It is understandable but unfortunate that family members frequently hesitate to broach the subject of end of life care. Instead of avoiding the subject, have a sensitive and frank discussion of hospice as a vehicle for comfort care, pain relief, and counseling for the patient and the family members. A growing body of literature indicates that the setting for hospice services may be impactful.

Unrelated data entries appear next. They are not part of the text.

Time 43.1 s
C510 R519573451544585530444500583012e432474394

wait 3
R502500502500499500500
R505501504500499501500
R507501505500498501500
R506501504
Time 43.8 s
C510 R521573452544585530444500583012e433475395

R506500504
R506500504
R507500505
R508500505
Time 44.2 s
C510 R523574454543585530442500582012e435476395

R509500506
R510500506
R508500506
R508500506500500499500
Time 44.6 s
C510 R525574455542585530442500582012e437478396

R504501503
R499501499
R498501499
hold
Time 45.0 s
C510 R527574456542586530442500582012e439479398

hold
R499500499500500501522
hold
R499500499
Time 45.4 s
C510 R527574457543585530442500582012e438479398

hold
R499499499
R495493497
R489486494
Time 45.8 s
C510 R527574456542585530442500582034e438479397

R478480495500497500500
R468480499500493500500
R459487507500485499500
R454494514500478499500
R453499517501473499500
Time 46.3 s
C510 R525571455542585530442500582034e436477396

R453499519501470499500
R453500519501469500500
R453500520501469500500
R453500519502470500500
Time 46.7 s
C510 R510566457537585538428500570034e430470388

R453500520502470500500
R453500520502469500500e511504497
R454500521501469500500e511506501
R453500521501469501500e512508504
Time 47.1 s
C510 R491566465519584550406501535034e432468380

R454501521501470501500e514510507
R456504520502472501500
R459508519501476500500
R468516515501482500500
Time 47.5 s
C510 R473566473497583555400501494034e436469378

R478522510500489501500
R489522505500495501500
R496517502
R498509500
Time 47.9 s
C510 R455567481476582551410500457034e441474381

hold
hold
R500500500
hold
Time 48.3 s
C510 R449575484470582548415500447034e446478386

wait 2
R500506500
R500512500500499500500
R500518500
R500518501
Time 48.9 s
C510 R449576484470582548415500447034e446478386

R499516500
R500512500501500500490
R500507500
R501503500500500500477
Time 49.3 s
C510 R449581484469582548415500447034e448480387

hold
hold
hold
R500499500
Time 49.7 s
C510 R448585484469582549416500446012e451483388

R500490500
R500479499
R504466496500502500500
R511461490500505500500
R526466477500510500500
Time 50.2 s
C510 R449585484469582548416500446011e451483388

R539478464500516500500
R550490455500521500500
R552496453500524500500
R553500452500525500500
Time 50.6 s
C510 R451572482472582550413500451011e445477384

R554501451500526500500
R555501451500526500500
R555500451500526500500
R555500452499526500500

Growth in hospice services is soaring, with 2016 Medicare spending for hospice related goods and services reflecting an estimated 53 percent increase since 2006. See U.S. Dep’t. Health and Human Services, Office of Inspector General, Vulnerabilities in the Medicare Hospice Program Affect Quality Care and Program Integrity: An OIG Portfolio, OEI-02-16-00570 (July, 2018). Medicare will pay for general supervisory services, an interdisciplinary plan of care services by hospice physicians, and four levels of hospice care, which range from routine in home care, general inpatient care for pain control or symptom management that cannot be controlled outside of a hospice inpatient unit, a hospital or a skilled nursing facility.
The hospice benefit is much more than pain relief and palliative care. A panoply of end of life services may be available. Such services may encompass care provided by specially trained doctors, nurses and home health aides, medical equipment including hospital beds, wheelchairs and walkers, catheters, bandages and other medical supplies, pain management medication, dietary counseling, grief counseling for the patient and family members, speech therapy (to facilitate swallowing) and short-term respite care. The trade-off for the Medicare hospice benefit is that by electing hospice, the patient waives the right to receive curative treatment funded through Medicare. This can be a very difficult decision.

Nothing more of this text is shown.